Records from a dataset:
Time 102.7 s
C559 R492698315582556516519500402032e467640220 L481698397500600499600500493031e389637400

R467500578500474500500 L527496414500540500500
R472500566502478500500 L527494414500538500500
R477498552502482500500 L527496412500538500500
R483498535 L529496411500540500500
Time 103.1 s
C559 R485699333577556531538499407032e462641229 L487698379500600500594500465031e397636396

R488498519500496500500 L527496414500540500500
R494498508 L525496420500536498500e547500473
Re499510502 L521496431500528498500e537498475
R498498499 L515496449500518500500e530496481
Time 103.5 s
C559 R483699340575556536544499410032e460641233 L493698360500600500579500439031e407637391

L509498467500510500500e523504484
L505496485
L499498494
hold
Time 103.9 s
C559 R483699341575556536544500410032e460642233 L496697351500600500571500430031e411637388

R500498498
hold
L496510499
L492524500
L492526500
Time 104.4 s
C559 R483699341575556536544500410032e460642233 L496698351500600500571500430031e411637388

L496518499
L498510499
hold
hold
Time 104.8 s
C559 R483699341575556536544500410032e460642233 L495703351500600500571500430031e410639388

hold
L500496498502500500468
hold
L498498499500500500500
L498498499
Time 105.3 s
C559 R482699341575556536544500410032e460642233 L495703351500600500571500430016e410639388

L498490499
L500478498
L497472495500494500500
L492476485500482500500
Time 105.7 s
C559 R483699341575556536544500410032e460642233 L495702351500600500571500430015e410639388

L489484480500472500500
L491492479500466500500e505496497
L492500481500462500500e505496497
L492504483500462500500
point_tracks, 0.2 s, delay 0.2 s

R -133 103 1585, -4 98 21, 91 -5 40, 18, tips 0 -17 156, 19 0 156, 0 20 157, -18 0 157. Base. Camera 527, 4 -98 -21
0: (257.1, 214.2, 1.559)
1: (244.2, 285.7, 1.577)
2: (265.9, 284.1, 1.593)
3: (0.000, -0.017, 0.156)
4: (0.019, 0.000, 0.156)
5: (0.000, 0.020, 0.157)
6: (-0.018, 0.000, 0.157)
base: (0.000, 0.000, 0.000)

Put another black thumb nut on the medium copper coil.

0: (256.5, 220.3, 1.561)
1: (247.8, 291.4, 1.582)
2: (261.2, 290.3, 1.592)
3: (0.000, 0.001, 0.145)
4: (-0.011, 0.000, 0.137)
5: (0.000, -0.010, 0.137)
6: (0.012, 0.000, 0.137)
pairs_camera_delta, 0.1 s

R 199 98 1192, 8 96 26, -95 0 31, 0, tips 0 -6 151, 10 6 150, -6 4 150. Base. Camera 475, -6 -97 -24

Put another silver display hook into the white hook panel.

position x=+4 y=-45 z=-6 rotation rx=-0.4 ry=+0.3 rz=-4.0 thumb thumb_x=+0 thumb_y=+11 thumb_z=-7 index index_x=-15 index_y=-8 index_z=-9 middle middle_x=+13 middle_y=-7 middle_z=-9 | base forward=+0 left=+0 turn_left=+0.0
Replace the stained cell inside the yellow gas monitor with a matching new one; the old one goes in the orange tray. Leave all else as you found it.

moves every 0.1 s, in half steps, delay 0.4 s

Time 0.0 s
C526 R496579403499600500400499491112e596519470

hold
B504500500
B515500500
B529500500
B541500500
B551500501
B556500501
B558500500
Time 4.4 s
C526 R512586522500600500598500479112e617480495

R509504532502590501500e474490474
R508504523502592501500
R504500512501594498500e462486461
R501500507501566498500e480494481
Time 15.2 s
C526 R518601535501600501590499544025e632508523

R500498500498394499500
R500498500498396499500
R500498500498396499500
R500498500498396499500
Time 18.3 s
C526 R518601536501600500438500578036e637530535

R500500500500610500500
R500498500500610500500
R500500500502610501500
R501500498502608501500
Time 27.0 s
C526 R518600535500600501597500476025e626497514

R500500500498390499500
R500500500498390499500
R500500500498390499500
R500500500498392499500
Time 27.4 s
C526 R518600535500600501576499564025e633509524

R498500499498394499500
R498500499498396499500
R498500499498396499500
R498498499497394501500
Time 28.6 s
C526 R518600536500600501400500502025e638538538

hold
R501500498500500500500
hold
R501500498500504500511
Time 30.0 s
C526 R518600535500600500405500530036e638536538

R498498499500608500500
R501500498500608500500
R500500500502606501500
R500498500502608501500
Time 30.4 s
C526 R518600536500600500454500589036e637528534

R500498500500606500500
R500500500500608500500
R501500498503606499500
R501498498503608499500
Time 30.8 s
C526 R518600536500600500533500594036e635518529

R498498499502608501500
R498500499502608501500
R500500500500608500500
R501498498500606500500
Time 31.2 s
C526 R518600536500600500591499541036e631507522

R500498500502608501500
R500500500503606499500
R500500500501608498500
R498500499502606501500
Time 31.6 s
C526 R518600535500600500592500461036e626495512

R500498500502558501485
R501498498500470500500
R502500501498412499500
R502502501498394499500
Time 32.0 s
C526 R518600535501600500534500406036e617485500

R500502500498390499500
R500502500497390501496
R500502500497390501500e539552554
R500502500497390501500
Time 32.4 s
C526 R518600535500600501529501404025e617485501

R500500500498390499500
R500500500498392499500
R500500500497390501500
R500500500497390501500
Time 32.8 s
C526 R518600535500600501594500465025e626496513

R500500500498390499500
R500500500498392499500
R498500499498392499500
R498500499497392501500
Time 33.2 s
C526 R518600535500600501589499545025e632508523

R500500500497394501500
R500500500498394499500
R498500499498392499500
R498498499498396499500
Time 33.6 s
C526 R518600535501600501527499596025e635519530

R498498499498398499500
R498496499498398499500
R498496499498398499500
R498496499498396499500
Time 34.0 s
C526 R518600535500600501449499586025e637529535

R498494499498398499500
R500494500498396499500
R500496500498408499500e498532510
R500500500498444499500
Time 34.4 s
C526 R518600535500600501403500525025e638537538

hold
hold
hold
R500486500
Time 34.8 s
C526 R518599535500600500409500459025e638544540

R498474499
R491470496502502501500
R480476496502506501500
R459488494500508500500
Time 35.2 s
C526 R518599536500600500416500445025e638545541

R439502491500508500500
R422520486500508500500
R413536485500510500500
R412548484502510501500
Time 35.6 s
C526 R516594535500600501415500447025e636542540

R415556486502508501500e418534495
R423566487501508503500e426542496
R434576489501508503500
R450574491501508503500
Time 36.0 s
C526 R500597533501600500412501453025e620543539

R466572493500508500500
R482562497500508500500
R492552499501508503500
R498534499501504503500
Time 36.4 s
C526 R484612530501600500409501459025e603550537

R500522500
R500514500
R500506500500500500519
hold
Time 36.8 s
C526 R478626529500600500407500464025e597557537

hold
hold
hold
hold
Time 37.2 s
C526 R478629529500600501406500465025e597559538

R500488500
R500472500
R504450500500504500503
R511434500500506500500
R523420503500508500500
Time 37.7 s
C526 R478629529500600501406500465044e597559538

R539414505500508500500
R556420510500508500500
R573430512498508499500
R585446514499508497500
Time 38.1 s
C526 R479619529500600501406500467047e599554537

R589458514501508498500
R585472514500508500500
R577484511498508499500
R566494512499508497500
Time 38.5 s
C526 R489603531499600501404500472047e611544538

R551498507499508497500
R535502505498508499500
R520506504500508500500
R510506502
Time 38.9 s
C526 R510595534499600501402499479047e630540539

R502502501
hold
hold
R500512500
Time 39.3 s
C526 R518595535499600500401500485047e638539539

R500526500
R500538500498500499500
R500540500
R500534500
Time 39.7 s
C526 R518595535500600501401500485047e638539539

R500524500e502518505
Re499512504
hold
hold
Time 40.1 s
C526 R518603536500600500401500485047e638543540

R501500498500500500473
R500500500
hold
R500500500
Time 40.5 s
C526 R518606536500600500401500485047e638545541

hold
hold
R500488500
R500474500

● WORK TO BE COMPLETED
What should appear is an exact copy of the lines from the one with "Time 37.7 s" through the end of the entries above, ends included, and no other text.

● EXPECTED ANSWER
Time 37.7 s
C526 R478629529500600501406500465044e597559538

R539414505500508500500
R556420510500508500500
R573430512498508499500
R585446514499508497500
Time 38.1 s
C526 R479619529500600501406500467047e599554537

R589458514501508498500
R585472514500508500500
R577484511498508499500
R566494512499508497500
Time 38.5 s
C526 R489603531499600501404500472047e611544538

R551498507499508497500
R535502505498508499500
R520506504500508500500
R510506502
Time 38.9 s
C526 R510595534499600501402499479047e630540539

R502502501
hold
hold
R500512500
Time 39.3 s
C526 R518595535499600500401500485047e638539539

R500526500
R500538500498500499500
R500540500
R500534500
Time 39.7 s
C526 R518595535500600501401500485047e638539539

R500524500e502518505
Re499512504
hold
hold
Time 40.1 s
C526 R518603536500600500401500485047e638543540

R501500498500500500473
R500500500
hold
R500500500
Time 40.5 s
C526 R518606536500600500401500485047e638545541

hold
hold
R500488500
R500474500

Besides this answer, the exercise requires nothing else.